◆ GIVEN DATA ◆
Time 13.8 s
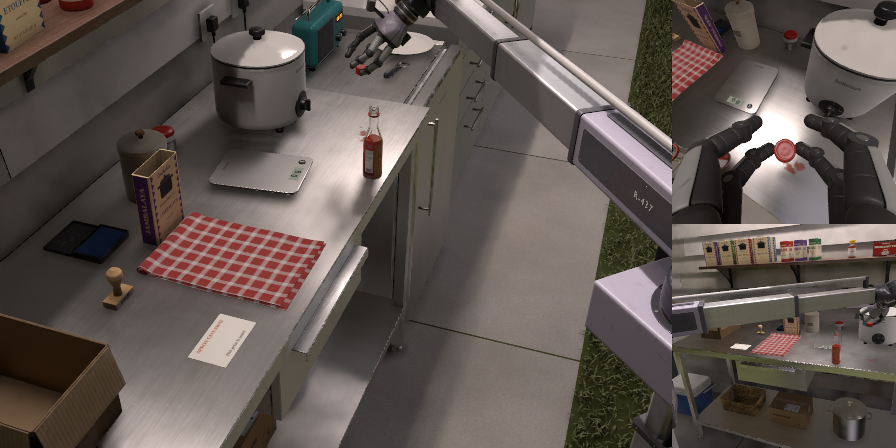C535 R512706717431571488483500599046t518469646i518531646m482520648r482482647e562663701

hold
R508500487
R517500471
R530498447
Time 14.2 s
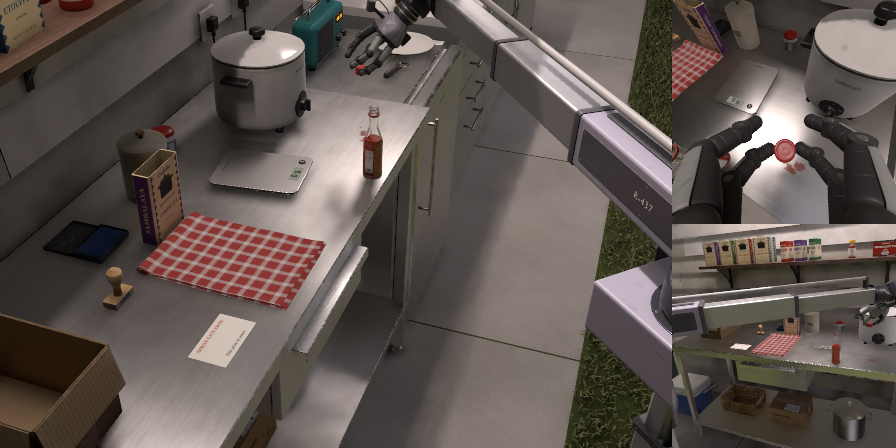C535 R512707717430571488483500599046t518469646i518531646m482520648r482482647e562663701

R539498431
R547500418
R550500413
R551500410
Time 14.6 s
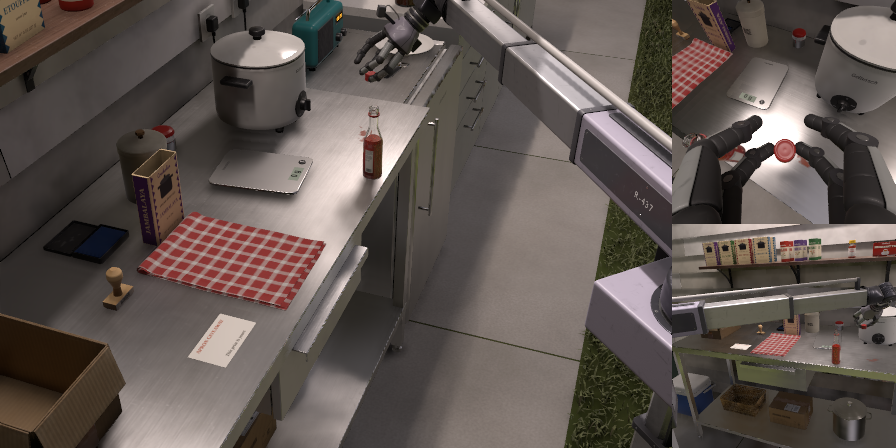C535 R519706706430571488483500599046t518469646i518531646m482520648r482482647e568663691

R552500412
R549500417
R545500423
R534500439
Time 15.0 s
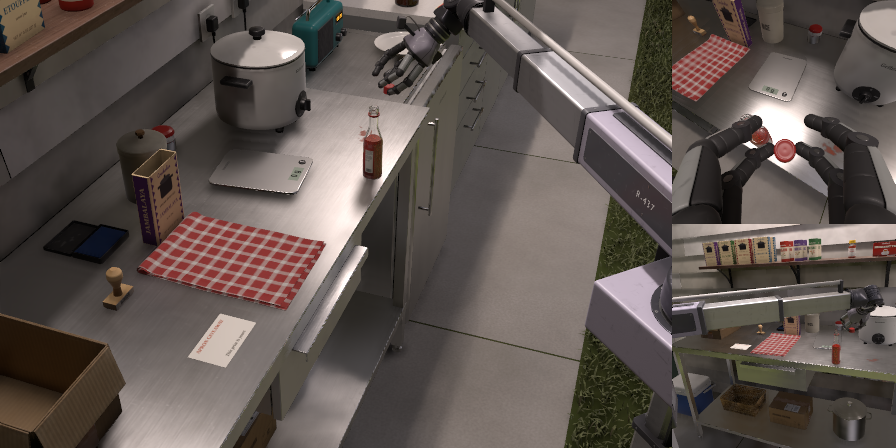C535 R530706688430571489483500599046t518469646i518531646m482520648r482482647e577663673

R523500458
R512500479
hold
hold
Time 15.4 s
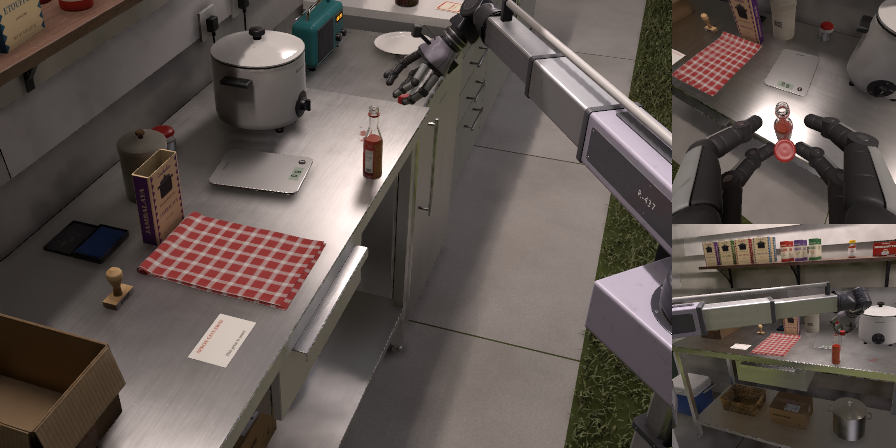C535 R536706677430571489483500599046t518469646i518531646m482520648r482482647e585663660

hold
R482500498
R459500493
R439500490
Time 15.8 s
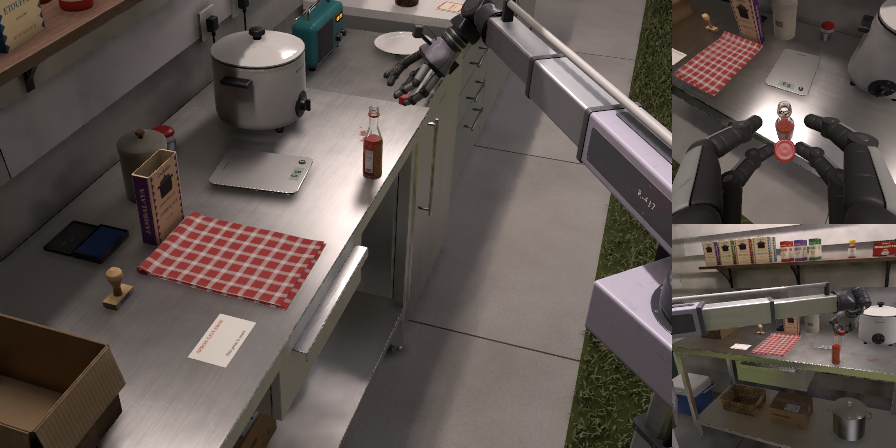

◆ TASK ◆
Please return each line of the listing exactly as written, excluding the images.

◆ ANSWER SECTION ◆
Time 13.8 s
C535 R512706717431571488483500599046t518469646i518531646m482520648r482482647e562663701

hold
R508500487
R517500471
R530498447
Time 14.2 s
C535 R512707717430571488483500599046t518469646i518531646m482520648r482482647e562663701

R539498431
R547500418
R550500413
R551500410
Time 14.6 s
C535 R519706706430571488483500599046t518469646i518531646m482520648r482482647e568663691

R552500412
R549500417
R545500423
R534500439
Time 15.0 s
C535 R530706688430571489483500599046t518469646i518531646m482520648r482482647e577663673

R523500458
R512500479
hold
hold
Time 15.4 s
C535 R536706677430571489483500599046t518469646i518531646m482520648r482482647e585663660

hold
R482500498
R459500493
R439500490
Time 15.8 s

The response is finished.